The eligibility for the HECM for Purchase plan is similar to that of most reverse mortgages. There are a few additions, which include:
- The purchased home must be a primary residency and be occupied within 60 days of the loan closing.
- The purchased home must be a single-family home or an FHA approved condo.
- The borrower must complete a HUD approved counseling session.
- The difference between the purchase price of the new home and the HECM loan proceeds must be paid in cash from qualifying sources such as the sale of prior residences, the home buyer’s other assets, or savings.
There are many benefits to getting a HECM for Purchase loan. Some of the main benefits include:
- Elimination of your monthly mortgage payment
- Increasing your purchase power
- Lowering your cost of living
- Retaining full ownership of your home
Homeowners must pay property taxes, homeowners insurance, and maintenance expenses to avoid foreclosure.

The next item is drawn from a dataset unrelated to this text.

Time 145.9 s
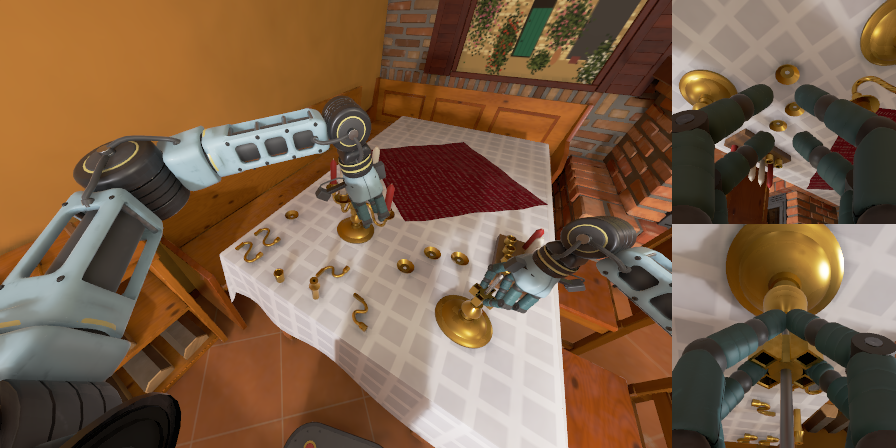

There are many questions that can arise when looking into getting a HECM for Purchase loan. This type of decision is a big one to make, so it requires as much information as you can get your hands on. Two of the most common questions we get asked are:
- What are the monthly fees?
- When must the loan be paid back?
To answer the first question, there are no monthly payments required. However, you will have to pay your property taxes, homeowners insurance, and maintenance expenses to avoid foreclosure. This is one of the many ways this plan is unique in comparison to other mortgage loans. The loan does not need to be repaid until the home is sold, it is no longer the primary residence, or the borrower passes away. When this happens, the loan is can be immediately settled through selling the home and using these funds to cover the balance on the loan. Even if this balance exceeds the home’s value, the loan may still be settled by selling the home and paying back as much of the balance as possible with these funds. The rest is covered thanks to federal insurance. If an heir wants to keep the house they can do so by refinancing the existing reverse mortgage to another loan. If you have more questions about the HECM, check out this article that features some of our most frequently asked questions.
Whether you are looking to relocate after retirement to someplace sunny and warm or you simply want to downsize to a smaller house for comfortability, it is important for you to understand that there are programs that can help you through this process. By having a better idea of what a HECM for Purchase loan is, you may feel more confident going forward in your retirement plans.